Existence of Integral (for a function similar to Thomae's Function)

Question

Question

This is from Munkres Analysis on Manifolds book (have only done Reimann Integral and definition of Measure 0).

I am stuck on part a). I was thinking that possibly we have to show that the set of discontinuities have measure 0. Following from Thomae's Function, it seems that the function should not be continuous at tuples (rational,rational). From here on, however, I have no idea on how to proceed with the problem. Any help or hints are appreciated.
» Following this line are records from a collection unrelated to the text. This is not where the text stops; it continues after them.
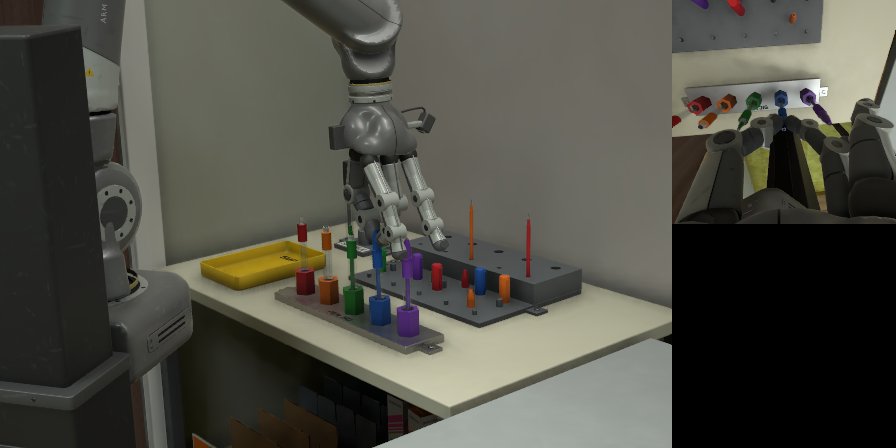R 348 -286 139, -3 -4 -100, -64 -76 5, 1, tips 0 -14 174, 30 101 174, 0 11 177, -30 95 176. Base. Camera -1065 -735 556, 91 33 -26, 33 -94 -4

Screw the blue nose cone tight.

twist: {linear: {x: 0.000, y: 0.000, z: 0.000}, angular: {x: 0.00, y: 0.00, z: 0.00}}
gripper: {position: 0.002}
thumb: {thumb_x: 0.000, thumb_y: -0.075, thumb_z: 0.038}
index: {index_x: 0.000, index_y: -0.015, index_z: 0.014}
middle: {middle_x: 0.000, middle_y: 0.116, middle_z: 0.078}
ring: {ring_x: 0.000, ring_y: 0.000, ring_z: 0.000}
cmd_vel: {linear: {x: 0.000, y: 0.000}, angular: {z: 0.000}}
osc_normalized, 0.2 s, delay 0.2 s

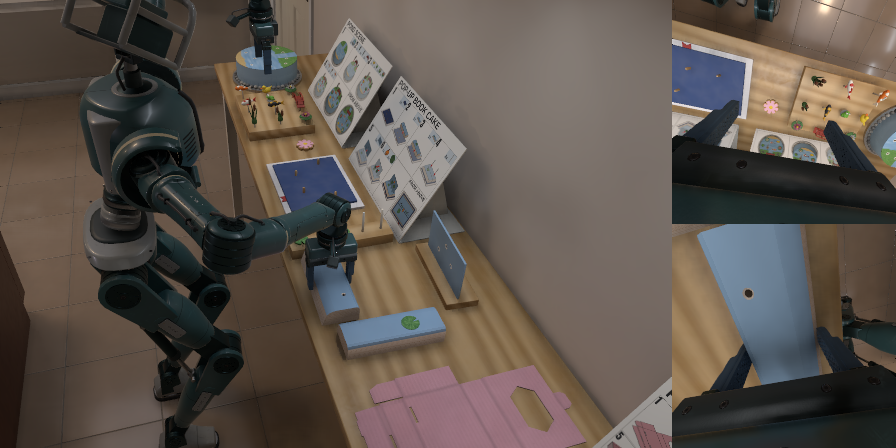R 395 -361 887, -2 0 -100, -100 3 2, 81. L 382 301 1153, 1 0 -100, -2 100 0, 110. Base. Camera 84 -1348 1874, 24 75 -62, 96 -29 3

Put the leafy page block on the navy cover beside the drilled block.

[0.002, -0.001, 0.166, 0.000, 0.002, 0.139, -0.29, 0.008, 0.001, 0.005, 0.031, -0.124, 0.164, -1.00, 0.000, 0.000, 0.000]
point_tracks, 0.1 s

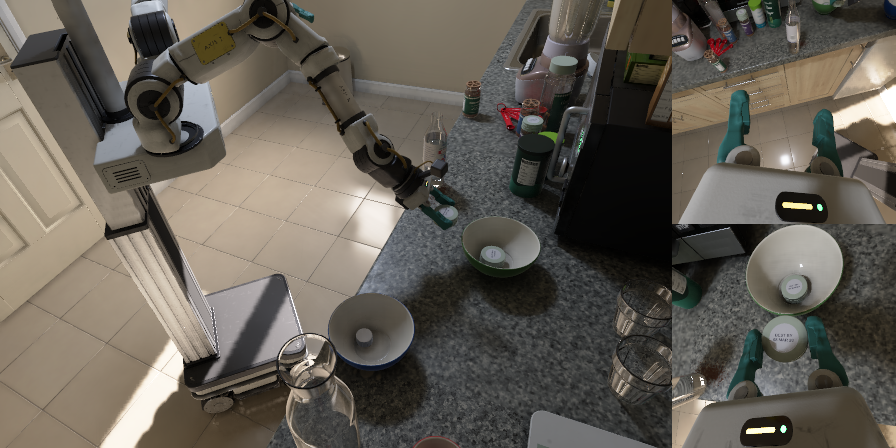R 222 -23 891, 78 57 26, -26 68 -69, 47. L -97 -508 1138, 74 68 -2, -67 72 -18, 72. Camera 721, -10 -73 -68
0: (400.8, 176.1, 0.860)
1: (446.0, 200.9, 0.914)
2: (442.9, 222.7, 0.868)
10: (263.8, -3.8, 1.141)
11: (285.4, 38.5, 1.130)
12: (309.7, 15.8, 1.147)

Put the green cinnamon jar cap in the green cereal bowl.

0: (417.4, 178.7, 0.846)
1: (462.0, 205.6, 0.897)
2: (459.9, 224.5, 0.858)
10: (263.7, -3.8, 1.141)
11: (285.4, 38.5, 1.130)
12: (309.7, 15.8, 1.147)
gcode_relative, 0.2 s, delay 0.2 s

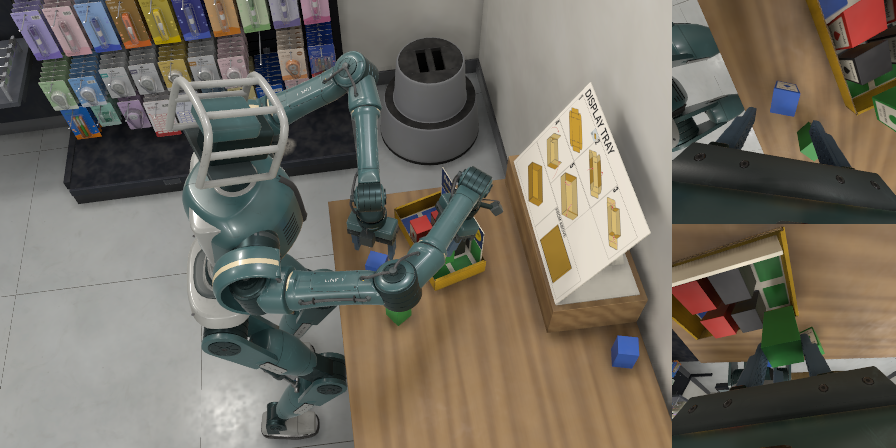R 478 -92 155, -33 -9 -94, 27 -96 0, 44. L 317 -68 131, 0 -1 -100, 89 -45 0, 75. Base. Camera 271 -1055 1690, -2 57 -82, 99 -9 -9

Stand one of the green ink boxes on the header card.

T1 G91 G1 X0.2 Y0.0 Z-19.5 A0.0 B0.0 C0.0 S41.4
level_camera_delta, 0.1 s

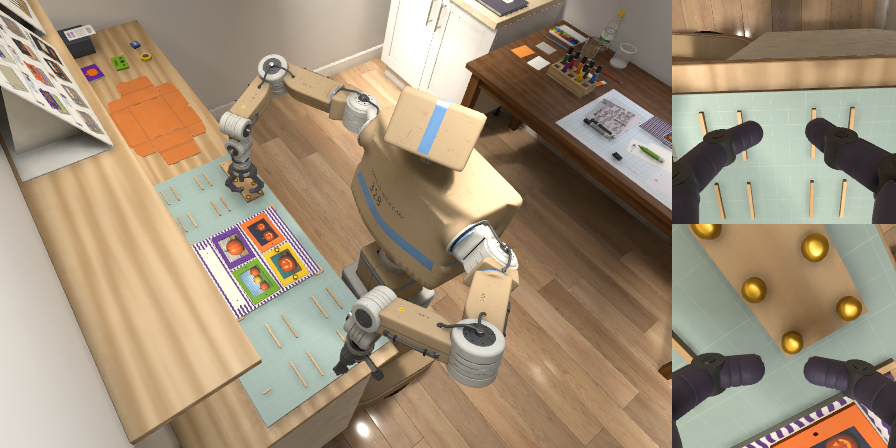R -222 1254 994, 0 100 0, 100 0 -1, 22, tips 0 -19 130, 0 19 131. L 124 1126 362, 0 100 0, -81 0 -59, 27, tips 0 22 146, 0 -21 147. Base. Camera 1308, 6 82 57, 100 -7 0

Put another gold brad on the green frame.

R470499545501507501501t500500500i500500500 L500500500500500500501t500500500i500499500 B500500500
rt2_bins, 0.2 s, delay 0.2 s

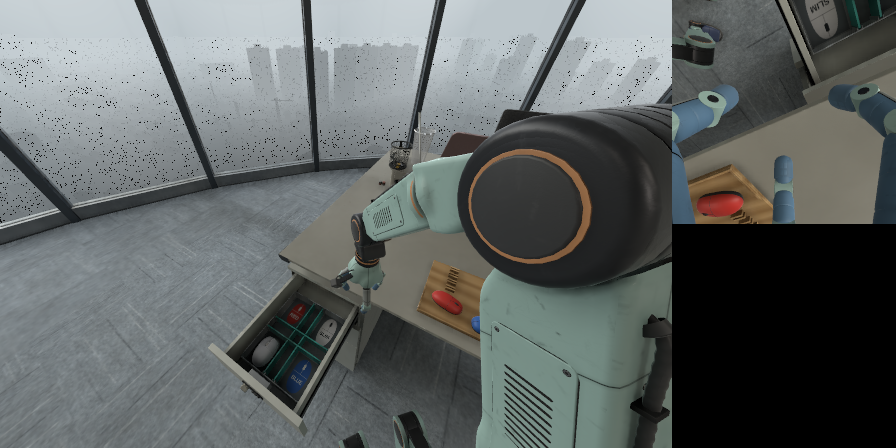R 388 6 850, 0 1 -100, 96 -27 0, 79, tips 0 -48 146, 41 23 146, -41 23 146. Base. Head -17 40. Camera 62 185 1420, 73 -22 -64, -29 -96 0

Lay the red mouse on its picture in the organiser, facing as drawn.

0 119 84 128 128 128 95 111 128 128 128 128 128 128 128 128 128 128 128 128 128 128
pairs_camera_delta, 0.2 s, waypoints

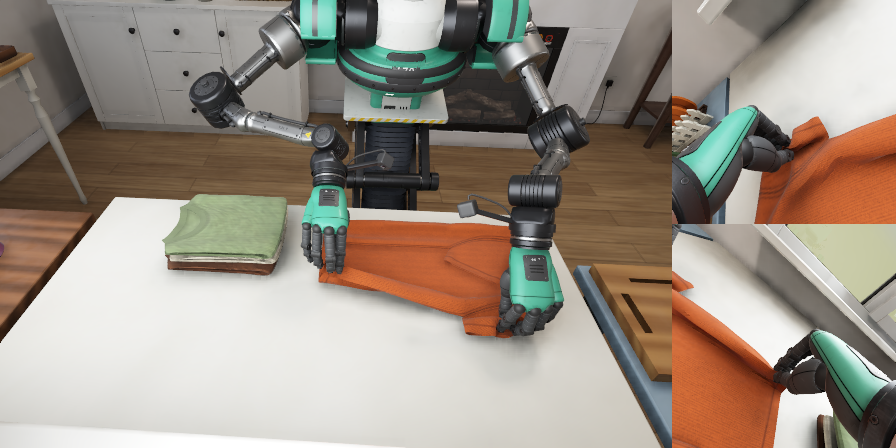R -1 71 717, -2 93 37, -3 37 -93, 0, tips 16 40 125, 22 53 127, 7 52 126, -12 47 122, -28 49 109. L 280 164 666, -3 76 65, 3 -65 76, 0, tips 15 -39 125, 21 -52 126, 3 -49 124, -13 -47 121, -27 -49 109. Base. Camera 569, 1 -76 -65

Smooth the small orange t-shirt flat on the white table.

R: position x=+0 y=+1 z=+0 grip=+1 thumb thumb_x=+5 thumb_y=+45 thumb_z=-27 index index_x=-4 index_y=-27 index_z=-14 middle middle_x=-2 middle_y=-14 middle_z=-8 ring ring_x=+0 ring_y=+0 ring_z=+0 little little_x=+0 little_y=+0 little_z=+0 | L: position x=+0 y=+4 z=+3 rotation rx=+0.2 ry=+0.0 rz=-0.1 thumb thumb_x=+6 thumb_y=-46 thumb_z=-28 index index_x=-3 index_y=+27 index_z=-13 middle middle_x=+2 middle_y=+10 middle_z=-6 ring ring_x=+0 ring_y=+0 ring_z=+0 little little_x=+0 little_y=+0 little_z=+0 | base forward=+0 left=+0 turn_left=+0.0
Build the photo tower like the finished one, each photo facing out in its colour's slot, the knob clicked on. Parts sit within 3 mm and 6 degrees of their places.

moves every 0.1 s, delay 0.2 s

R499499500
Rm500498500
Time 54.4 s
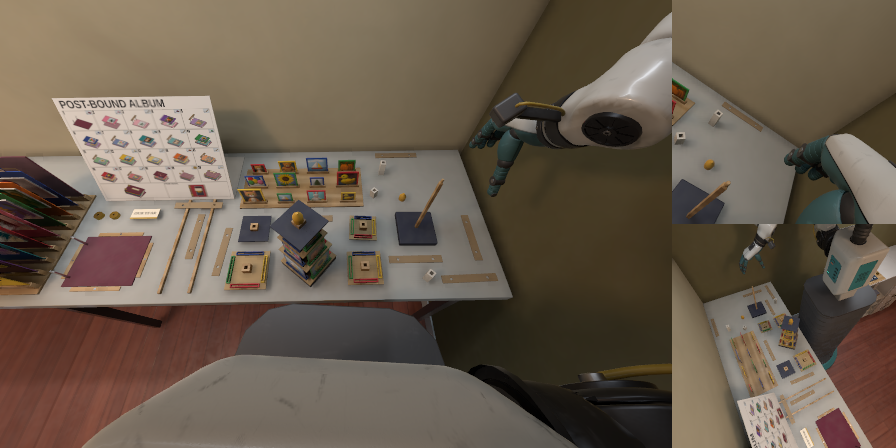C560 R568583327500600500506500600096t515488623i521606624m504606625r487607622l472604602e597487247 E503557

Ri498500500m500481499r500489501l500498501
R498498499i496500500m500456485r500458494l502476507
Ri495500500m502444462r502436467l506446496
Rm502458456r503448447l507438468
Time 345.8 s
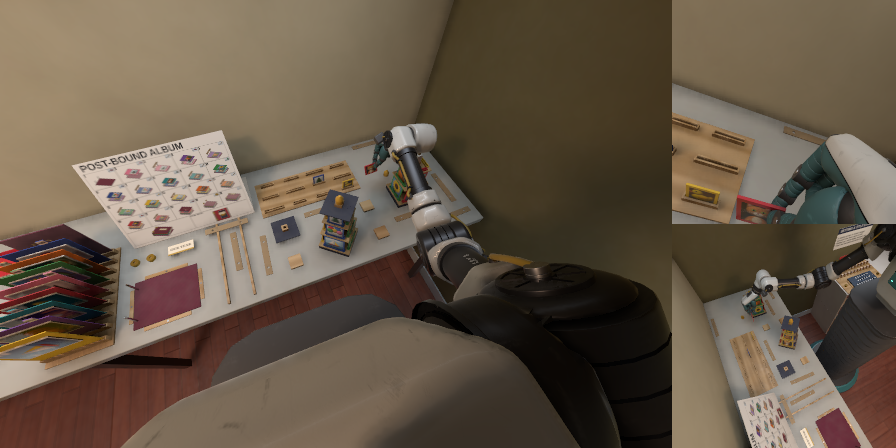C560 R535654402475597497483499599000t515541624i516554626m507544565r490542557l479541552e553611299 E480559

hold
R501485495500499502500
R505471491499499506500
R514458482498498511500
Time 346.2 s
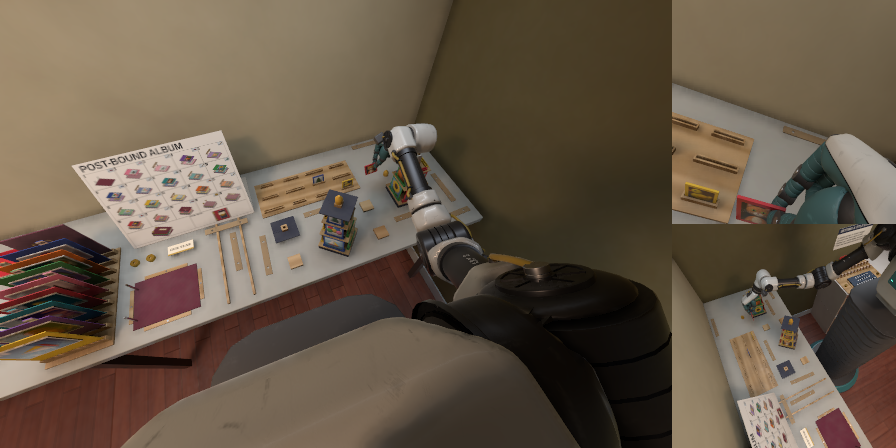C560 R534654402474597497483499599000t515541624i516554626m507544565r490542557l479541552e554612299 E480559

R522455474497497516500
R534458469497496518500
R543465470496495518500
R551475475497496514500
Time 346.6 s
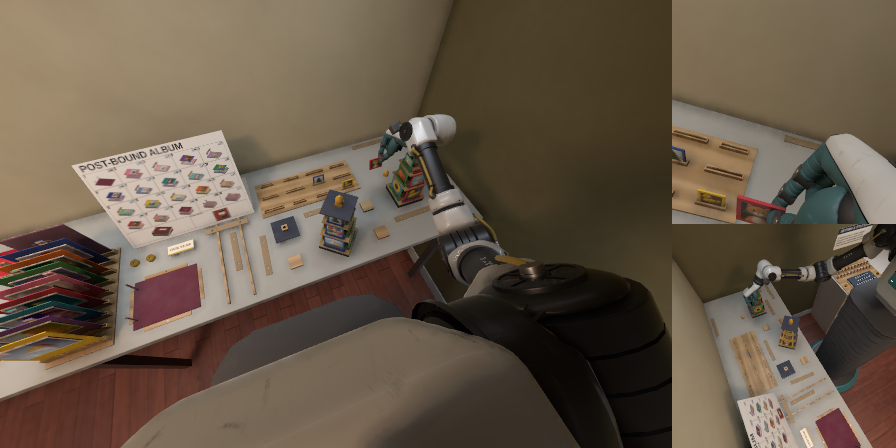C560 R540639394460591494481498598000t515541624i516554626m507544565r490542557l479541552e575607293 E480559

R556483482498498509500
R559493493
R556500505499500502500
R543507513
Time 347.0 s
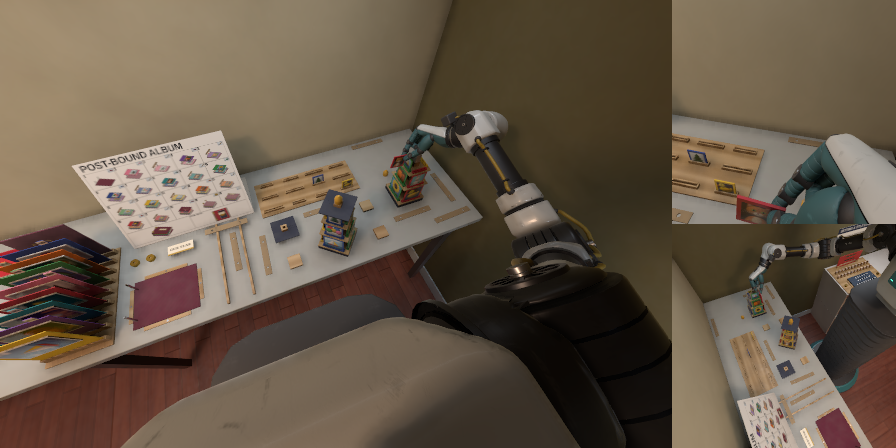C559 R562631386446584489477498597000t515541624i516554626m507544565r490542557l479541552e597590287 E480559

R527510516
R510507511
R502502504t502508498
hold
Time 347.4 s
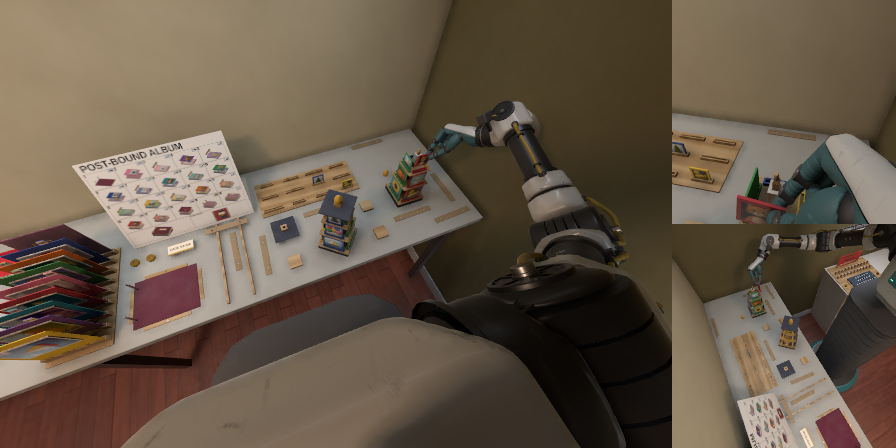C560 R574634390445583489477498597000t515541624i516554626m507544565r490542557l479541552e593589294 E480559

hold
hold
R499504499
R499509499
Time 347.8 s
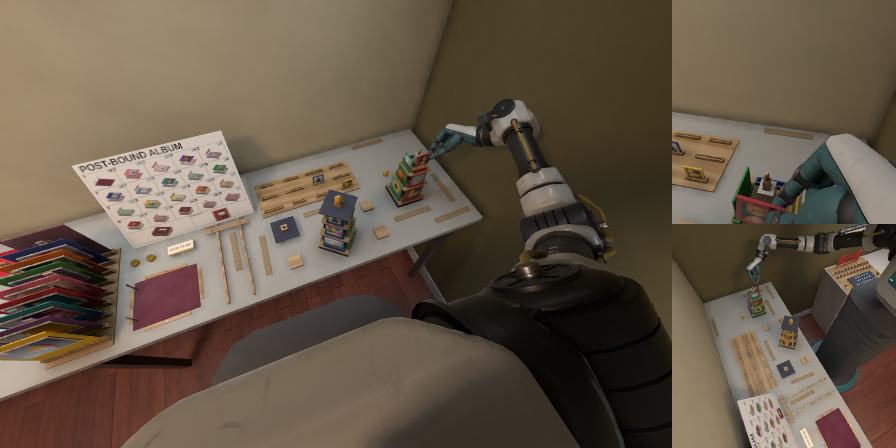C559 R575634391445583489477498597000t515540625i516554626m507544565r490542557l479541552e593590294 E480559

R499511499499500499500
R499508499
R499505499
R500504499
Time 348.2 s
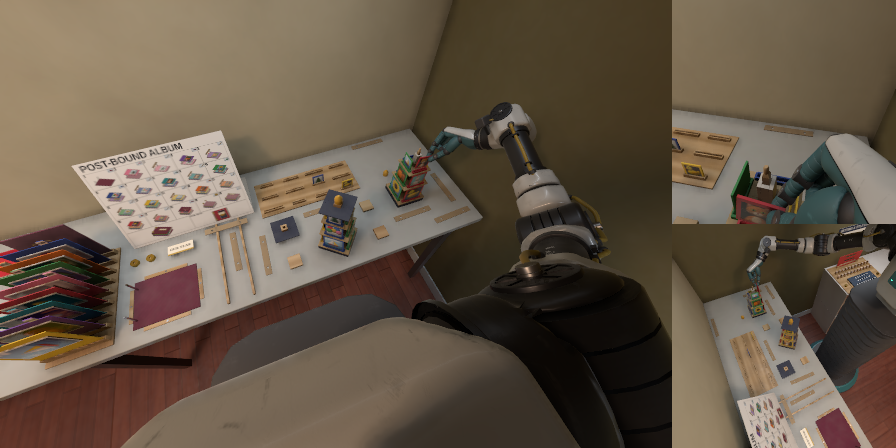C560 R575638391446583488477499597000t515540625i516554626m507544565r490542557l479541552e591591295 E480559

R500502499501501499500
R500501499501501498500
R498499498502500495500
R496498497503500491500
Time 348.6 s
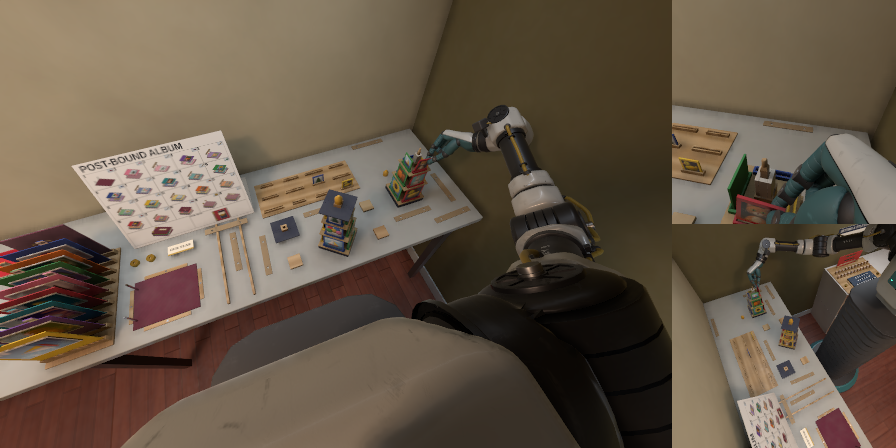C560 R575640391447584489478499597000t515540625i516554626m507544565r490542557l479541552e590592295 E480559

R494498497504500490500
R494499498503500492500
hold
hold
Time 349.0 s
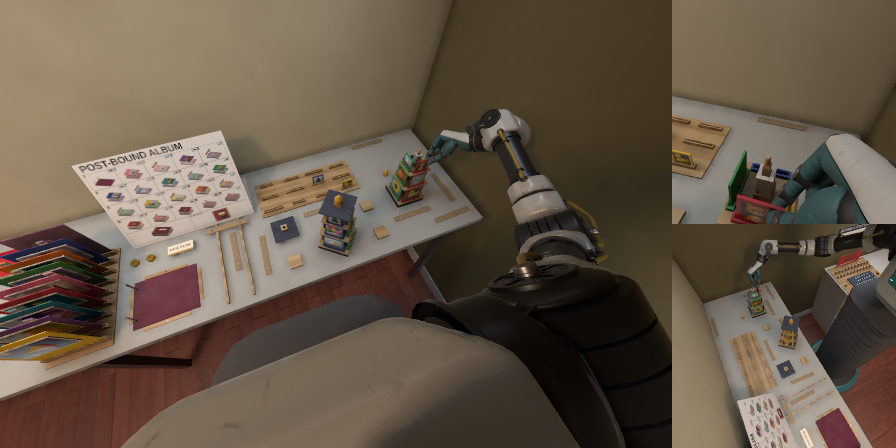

The points of the form $(p/q,\text{irrational})$ have points of the form $(p/q,\text{irrational})$ and $(p/q,\text{rational})$ arbitrarily near, so $f$ can't be continuous on those either. If the first coordinate is irrational, though, the value of the function will be forced to approach $0$ as the $x$ coordinate approaches the irrational number, so those are points of continuity. — dafinguzman, Feb 09 '14 at 12:04
So how would I go about showing that the set of points of discontinuity have measure 0? I would have to show that for any epsilon there exist a sets (countably many) whose total volume is less than epsilon and they cover the set of discontinuity. — user52932, Feb 09 '14 at 18:33
The set of tuples the form $($rational, rational$)$ is countable, so its Lebesgue measure is $0$. For each rational $r$, the set $S_r={(r,y): y \text{ irrational}}$ has product measure $0$, because it is the cartesian product of a set of measure $0$ (the singleton $r$) with a set of finite measure $\mu$. To conclude, notice that $\cup _r S_r$ is a countable union of sets of measure $0$. — dafinguzman, Feb 09 '14 at 23:14
Okay. One question though: it is true that points of form (p/q,irrational) have points of form (p/q, rational), (irrational , irrational) and (p/q, irrational) around it. Now (p/q,irrational) gets mapped to 0. This is also true for nearby points of form (p/q, irrational) and (irrational , irrational). So the only potential problem are the points of the form (p/q, rational). These points get mapped to 1/q. But there are only finitely many points of form p/q with denominator as big as q in any interval. So select a $\delta$ such that these points lie outside the $\delta$-ball. — user52932, Feb 11 '14 at 19:50
Then, we can decrease $\delta$ so that 1/q approaches 0. So the function remains continuous at these points. (This is how we show that Thomae's Function is continuous at irrationals). It seems to me that the discontinuity would only be at pints of form (p/q, rational) and these have measure 0. — user52932, Feb 11 '14 at 19:51
The $\delta$-ball would now contain points of form (p/q,irrational) where for every p/q, $q>q_0$. — user52932, Feb 11 '14 at 19:58
You are analyzing continuity at a point, say $(p/q,y)$, with $y$ irrational. If you fix $p/q$ and make the second variable $z$ approach $y$, $z$ will be rational and irrational arbitrarily close to $y$, making the function oscillate between the values $1/p$ and $0$ near $(1/p,y)$. — dafinguzman, Feb 11 '14 at 19:58
okay. I see. Do you know that how would I establish continuity at points of form (irrational, irrational) and (irrational, rational). Because I would have to show that these two sets of (rational, rational) and (rational, irrational) compose the set of discontinuity. — user52932, Feb 11 '14 at 20:02
Continuity in the case that the first variable is irrational is easy, it's just like in Thomae's function: the only cases that you worry about are those where the function is equal to $1/q$ near the point, and $q$ (which only depends on the first coordinate) is going to become infinite as the first coordinate approaches the irrational point. — dafinguzman, Feb 11 '14 at 20:21
So the only points I need to worry about are (irrational, irrational) and (irrational, rational) and both should have a proof similar to Thomae's function. I didn't understand the part that you said I need to worry about. — user52932, Feb 11 '14 at 21:47

dafinguzman · Accepted Answer · 2014-02-11T23:42:42.497

1

In what follows, $p$ and $q$ will denote positive integers with no common factor, $r,s$ will be rational numbers, $i$ will be an irrational number, and $x,y,z$ will be arbitrary real numbers.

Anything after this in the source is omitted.